Pas de changement de décor entre le premier et le deuxième acte. Nous sommes à Séville, comme il se doit, mais l’action se voit transposée à l’aube du XXIème siècle. La façade d’un immeuble, sis au cœur d’un vieux quartier populaire, occupe le plateau de part en part – crépis jaune, volets verts, balcons de fer forgé : on se croirait dans un film d’Almodovar ! Le conte d’Almaviva a garé sa « caisse à savon » bleu pétante pile devant chez Rosina, dont le balcon, au premier, ouvre sur la rue. A main gauche, le « Barracuda », un « snack & bar » tenu par une plantureuse patronne et son employée. Morceau d’architecture « à l’échelle 1 », d’un réalisme absolu : tags, antennes satellites, panneau d’interdiction de stationner, poubelle, linges séchant aux fenêtres, tout y est… Autour des protagonistes, les habitants vaquent à leurs occupations.

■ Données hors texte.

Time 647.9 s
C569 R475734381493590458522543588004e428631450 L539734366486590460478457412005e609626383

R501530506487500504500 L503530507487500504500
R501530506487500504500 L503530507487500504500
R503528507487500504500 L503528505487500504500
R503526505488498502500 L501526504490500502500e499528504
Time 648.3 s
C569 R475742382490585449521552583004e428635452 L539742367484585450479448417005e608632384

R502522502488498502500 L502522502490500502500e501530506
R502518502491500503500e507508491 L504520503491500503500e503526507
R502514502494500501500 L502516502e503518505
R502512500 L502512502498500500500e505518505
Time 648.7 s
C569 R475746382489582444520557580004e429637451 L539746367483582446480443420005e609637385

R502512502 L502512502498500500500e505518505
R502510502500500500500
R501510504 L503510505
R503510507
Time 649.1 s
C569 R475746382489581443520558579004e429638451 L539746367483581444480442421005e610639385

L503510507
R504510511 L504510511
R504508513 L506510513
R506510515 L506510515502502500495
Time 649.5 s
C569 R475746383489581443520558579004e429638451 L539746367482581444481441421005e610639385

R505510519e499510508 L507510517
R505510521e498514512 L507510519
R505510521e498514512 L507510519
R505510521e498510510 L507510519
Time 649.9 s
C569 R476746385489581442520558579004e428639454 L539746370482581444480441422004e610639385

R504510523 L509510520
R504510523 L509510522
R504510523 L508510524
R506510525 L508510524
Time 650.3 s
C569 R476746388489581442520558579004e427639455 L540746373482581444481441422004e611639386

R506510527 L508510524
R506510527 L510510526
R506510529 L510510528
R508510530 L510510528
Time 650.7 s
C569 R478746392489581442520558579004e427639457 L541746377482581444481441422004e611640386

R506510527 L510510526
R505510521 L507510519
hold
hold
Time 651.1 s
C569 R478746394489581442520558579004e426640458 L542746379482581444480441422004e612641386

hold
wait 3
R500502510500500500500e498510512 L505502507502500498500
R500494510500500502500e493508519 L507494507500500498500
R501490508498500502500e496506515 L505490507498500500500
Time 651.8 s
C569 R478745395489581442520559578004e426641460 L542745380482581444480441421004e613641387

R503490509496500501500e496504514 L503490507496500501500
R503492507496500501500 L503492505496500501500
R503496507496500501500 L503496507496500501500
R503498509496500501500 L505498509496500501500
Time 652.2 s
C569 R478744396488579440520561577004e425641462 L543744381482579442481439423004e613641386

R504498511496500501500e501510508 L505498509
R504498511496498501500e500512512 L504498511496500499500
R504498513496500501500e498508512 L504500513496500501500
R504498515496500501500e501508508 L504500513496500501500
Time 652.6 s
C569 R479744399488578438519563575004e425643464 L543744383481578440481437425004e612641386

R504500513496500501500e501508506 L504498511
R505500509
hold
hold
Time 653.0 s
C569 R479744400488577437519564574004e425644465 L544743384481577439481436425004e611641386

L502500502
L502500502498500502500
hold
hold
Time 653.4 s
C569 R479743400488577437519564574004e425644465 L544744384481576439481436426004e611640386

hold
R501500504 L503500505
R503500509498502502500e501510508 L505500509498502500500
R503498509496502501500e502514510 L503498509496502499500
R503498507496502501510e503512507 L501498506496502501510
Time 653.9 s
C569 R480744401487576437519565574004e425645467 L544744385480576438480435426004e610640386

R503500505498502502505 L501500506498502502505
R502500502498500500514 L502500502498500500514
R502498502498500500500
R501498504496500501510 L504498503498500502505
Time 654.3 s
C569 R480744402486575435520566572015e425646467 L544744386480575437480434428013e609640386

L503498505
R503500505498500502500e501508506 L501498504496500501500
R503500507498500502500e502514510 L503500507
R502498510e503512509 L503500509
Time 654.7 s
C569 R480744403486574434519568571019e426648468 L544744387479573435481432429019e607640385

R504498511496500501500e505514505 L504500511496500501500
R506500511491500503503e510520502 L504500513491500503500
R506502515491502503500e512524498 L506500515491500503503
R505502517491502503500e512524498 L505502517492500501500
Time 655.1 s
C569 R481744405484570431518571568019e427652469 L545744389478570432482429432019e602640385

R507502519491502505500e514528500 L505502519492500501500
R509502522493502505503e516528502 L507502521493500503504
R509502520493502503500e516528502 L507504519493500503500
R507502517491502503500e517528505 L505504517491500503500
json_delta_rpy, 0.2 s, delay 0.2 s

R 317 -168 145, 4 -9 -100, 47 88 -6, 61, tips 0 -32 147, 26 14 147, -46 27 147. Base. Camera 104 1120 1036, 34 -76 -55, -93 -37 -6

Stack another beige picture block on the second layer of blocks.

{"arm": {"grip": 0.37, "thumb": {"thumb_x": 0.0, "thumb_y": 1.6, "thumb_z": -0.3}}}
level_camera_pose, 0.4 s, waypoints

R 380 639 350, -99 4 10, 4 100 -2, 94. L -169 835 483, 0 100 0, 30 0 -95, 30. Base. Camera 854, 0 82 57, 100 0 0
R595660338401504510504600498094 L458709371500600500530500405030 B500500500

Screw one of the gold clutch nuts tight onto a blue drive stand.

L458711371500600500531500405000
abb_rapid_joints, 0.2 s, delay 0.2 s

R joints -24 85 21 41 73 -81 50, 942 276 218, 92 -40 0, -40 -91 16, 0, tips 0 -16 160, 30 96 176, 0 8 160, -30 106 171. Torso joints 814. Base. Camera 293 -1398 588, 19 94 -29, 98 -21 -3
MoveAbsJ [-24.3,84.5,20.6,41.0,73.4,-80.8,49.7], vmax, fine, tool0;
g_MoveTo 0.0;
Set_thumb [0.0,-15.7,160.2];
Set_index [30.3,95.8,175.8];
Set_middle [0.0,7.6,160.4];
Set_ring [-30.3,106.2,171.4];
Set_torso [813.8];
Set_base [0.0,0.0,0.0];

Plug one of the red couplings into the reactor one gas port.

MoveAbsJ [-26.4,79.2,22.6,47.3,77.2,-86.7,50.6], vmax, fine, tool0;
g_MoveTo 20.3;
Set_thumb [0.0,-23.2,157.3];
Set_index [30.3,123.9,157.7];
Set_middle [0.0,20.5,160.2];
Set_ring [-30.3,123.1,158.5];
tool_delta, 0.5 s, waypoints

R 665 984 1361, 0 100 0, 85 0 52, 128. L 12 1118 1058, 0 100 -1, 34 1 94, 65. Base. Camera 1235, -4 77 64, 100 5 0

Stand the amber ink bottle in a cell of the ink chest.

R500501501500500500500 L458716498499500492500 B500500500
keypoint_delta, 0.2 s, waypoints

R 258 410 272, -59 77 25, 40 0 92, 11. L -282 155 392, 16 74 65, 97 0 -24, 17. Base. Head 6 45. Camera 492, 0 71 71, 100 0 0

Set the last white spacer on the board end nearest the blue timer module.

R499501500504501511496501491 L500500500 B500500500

Une scénographie en perpétuelle mobilité ingénieuse
La surprise du chef, si j’ose dire, tient dans l’inventivité du dispositif scénographique : le décor pivotant bientôt sur lui-même, pour nous dévoiler, à la façon d’un écorché, l’ossature interne de l’édifice – les pièces de ses différents logis, ses escaliers, ses parties communes, sa loge de concierge… Dans cette révolution à 360% qui, de proche en proche, nous le fera appréhender sous tous les angles, selon un régime de perpétuelle mobilité où vibrionnent, avec une précision horlogère, chanteurs, chœurs, comparses, figurants, comme dans un ballet ultra-réglé sous une apparence d’improvisation, il y a quelque chose de virtuose, de merveilleusement inventif, de réjouissant à l’extrême. Un emballement de toupie s’empare du plateau tout entier, ruche active, foisonnante, tourbillonnante ; de ce spectacle, elle fait un enchantement.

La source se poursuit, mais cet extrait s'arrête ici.